De Kennisgroep verzekeringsproducten en assurantiebelasting stelt dat de toegestane einddatum van een overbruggingslijfrente afhankelijk is van de ingangsdatum van de pensioenregeling en de AOW-gerechtigde leeftijd van een belastingplichtige. Als na het afsluiten van de overbruggingslijfrente uitstel van de ingangsdatum van de pensioensregeling wordt overeengekomen is de overbruggingslijfrente belast en wordt er revisierente is rekening gebracht.

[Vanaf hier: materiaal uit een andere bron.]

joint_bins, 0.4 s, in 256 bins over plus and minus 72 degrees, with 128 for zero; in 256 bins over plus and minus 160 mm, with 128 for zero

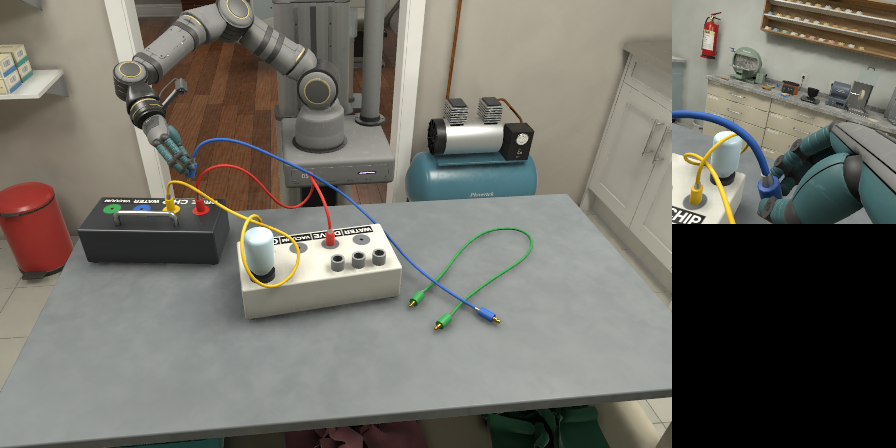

Aan de Kennisgroep verzekeringsproducten en assurantiebelasting zijn twee vragen gesteld over een overbruggingslijfrente. De eerste vraag behandelt de vraag in welke situaties het is toegestaan dat de einddatum van de overbruggingslijfrentetermijnen ligt in het jaar waarin de belastingplichtige de leeftijd van 60 jaar bereikt. De tweede vraag behandelt de vraag wat de gevolgen zijn als een belastingplichtige na het afsluiten van een overbruggingslijfrente alsnog met de pensioenuitvoerder overeenkomt de pensioeningangsdatum uit te stellen?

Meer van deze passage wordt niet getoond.